En esa línea del estudio, se desarrolló una encuesta a fines del 2021, recogiendo la opinión de 333 chilenas y chilenos. Las y los participantes, fueron reclutados principalmente a través de diversas ONGs, asociaciones de productores, municipalidades, INDAP y otras instituciones. Los resultados arrojaron que un 79% de las personas encuestadas consideraba que la agricultura convencional (intensiva) ha afectado negativamente al medio ambiente. Un 97% afirmó que preferiría comprar alimentos respetuosos con el medio ambiente en lugar de los convencionales si tuvieran el mismo precio. En cuanto a los atributos de los alimentos ecológicos, los más deseados se relacionan con no utilizar compuestos químicos sintéticos en las plantas u otros alimentos, es decir, que fueran productos orgánicos, y libres de pesticidas y otros productos artificiales.

Pese a estas preferencias, los resultados mostraron que el 41% de las y los encuestados consideraba el precio como el problema más crítico para comprar alimentos ecológicos.
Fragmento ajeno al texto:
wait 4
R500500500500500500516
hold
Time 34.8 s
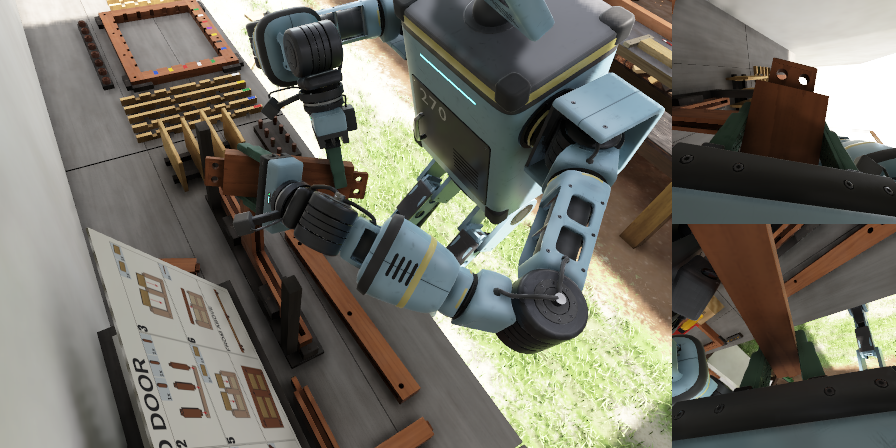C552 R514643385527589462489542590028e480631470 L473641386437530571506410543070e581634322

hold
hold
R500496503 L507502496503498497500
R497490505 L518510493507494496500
Por otra parte, el 39% señaló que los alimentos ecológicos eran difíciles de identificar o que no estaban fácilmente disponibles en el mercado.

“Lo que más nos llamó la atención en este trabajo, es que el precio es la variable más importante para las personas, al momento de tomar una decisión ambiental y alimentaria.  Y eso, sin duda, nos pone un enorme desafío por delante, que es masificar estos sistemas de producción amigable, para que sean accesibles a todas las personas y no solo a una elite. Dentro de los resultados de la encuesta, también que nos dimos cuenta que la gente sí percibe los problemas ambientales relacionadas a la producción de alimentos, y que sus decisiones también están influenciadas por los problemas de salud que puedan generar a nivel individual”, explica Celis.
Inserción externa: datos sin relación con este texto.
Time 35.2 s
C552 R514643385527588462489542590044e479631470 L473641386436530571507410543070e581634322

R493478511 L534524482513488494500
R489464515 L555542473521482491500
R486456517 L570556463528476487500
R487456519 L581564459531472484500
Otro aspecto destacado en la encuesta, es que las personas sí tienen conciencia de la relación entre la salud humana, el ecosistema y la producción de alimentos, concepto  conocido como “Una Salud”, pero eso no es determinante al momento de adquirir un producto. Degradación de suelos, alto consumo de agua, contaminación ambiental y pérdida de biodiversidad, son algunos de los temas reconocidos.

“Sobre este último enfoque también debemos avanzar como sociedad, ya que sabemos que si tenemos ecosistemas saludables, también tendremos mejor calidad de vida y personas más sanas también”, comenta el investigador del IEB.
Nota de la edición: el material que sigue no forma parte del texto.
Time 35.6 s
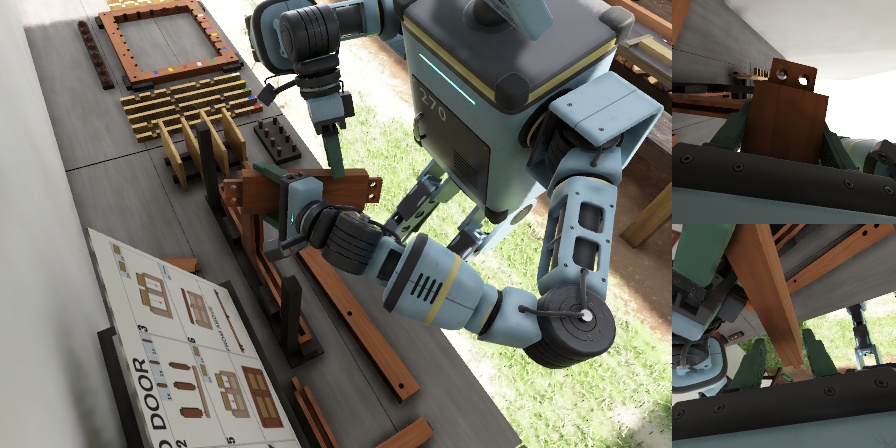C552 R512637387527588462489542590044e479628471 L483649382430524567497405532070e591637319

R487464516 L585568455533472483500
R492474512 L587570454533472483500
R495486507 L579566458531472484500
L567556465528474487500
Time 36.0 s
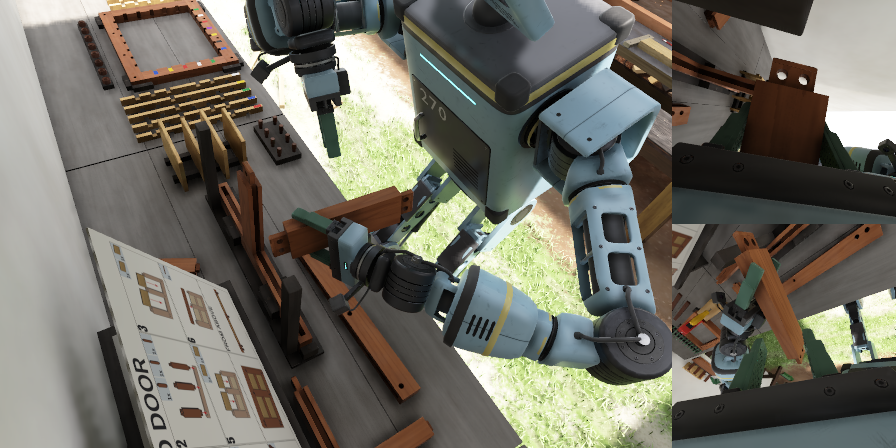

Pero, ¿cómo poder encaminarse hacia esa transición más sustentable en nuestro país? Juan Luis Celis, declara que es relevante trabajar a diferentes niveles, e incrementando la conexión entre la investigación científica, la divulgación, la gobernanza y los sistemas productivos.

“La gente sabe que comer una fruta es algo natural, pero no hay una asociación de cómo se produce esa fruta. Y creemos que ahí hay que hacer un trabajo interesante y como puente entre la investigación y la extensión. Por otro lado, es importante mencionar que existe una injusticia ambiental en esta área, y que con incentivos tributarios económicos y una mejor gobernanza se podría ayudar a nivelar la cancha. Otro aspecto a mejorar es implementar sistemas efectivos de certificación, que incluyan a la biodiversidad y su conservación como una variable fundamental, y una solución basada en la naturaleza”, finaliza el científico.